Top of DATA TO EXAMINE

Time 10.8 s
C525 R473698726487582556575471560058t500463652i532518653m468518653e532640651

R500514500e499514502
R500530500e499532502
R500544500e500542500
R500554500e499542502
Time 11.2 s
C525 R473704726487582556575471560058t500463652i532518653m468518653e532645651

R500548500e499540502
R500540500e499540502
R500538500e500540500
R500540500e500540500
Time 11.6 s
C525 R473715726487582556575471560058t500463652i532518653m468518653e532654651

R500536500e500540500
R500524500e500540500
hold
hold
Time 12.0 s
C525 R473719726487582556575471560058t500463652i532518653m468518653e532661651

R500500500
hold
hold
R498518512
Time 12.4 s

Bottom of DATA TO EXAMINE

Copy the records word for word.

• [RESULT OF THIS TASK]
Time 10.8 s
C525 R473698726487582556575471560058t500463652i532518653m468518653e532640651

R500514500e499514502
R500530500e499532502
R500544500e500542500
R500554500e499542502
Time 11.2 s
C525 R473704726487582556575471560058t500463652i532518653m468518653e532645651

R500548500e499540502
R500540500e499540502
R500538500e500540500
R500540500e500540500
Time 11.6 s
C525 R473715726487582556575471560058t500463652i532518653m468518653e532654651

R500536500e500540500
R500524500e500540500
hold
hold
Time 12.0 s
C525 R473719726487582556575471560058t500463652i532518653m468518653e532661651

R500500500
hold
hold
R498518512
Time 12.4 s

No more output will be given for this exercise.